Le satellite espion Luch Olymp démasqué... par ArianeGroup

Le démonstrateur opérationnel GEOTracker d'ArianeGroup a suivi et surveillé le satellite espion russe Luch-Olymp venu à proximité du satellite de télécoms franco-italien Athena-Fidus.
Michel Cabirol
La traque du satellite espion russe Luch-Olymp par GEOTracker
La traque du satellite espion russe Luch-Olymp par GEOTracker (Crédits : DR)

Cocorico. L'honneur est donc sauf pour la France. Un système français a participé à la traque du désormais célèbre satellite espion russe Luch-Olymp, qui pensait "butiner" en toute impunité les communications du satellite de télécoms franco-italien Athena-Fidus. C'est plus précisément le démonstrateur GEOTracker d'ArianeGroup, qui a suivi et surveillé les "vagabondages" de Luch-Olymp pour le compte du ministère des Armées. GEOTracker n'était d'ailleurs pas le seul système à avoir vu puis surveillé ce satellite espion. Ceux qui pensaient que la France n'était pas capable de surveiller ses satellites en seront pour leurs frais. Même si les Etats-Unis restent évidemment d'une aide très précieuse quand ils ne nous espionnent pas eux-mêmes et quand ils souhaitent aider les Français.

"Nous dépendons partiellement d'autres nations", a d'ailleurs reconnu vendredi à Toulouse la ministre des Armées, Florence Parly. D'où son message insistant pour que la France, voire l'Europe, parviennent un jour à une autonomie stratégique, un concept peu compris par de nombreux pays européens. Florence Parly a sciemment tapé un grand coup de poing sur la table en dévoilant pour la première fois l'espionnage d'un satellite français par une puissance étrangère. Pourquoi ? Pour faire prendre pleinement conscience à l'opinion publique des menaces venant de l'espace, qui se militarise un peu plus d'année en année. Cet exercice à vocation pédagogique pourrait être décisif quand il faudra que la France investisse fortement pour se protéger de ces menaces.

"La France est et sera une puissance spatiale, avait-elle expliqué vendredi dernier. Cela signifie que nous allons garder notre liberté d'accès à l'espace. Cela signifie que nous nous donnerons les moyens d'agir et de surveiller.
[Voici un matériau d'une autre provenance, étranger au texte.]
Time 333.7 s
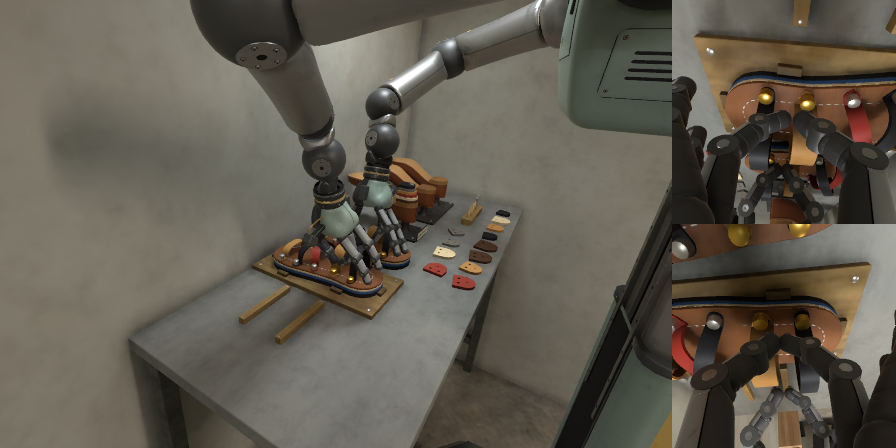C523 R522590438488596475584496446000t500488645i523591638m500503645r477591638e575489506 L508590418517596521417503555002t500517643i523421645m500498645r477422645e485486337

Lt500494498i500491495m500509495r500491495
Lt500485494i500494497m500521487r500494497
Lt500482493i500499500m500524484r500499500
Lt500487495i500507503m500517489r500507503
Cela signifie que nous construirons une véritable autonomie stratégique spatiale".(...) Comment prétendre maîtriser notre outil de défense spatiale si nous ne sommes pas capables d'observer le ciel seul et avec précision ? Nous devons être en mesure d'apprécier en autonomie la situation spatiale à tout instant, de comprendre les manœuvres qui s'y jouent. J'ai donc décidé de renforcer notre capacité nationale de surveillance spatiale et de renseignement".

Des systèmes peu coûteux

ArianeGroup a signé il y a un an environ un contrat avec le ministère des Armées pour lui fournir une surveillance des objets en orbite moyenne (MEO) et géostationnaire (GEO) grâce à GEOTracker en vue de protéger les satellites français d'éventuelles collisions et de tentatives d'espionnage. Ce système complète le radar Graves (ONERA), qui surveille quant à lui l'orbite basse (LEO), essentiellement au-dessus de la France. Le démonstrateur opérationnel GEOTracker est avant tout une prouesse humaine et un système très peu onéreux sur lequel ArianeGroup a investi sur fonds propre.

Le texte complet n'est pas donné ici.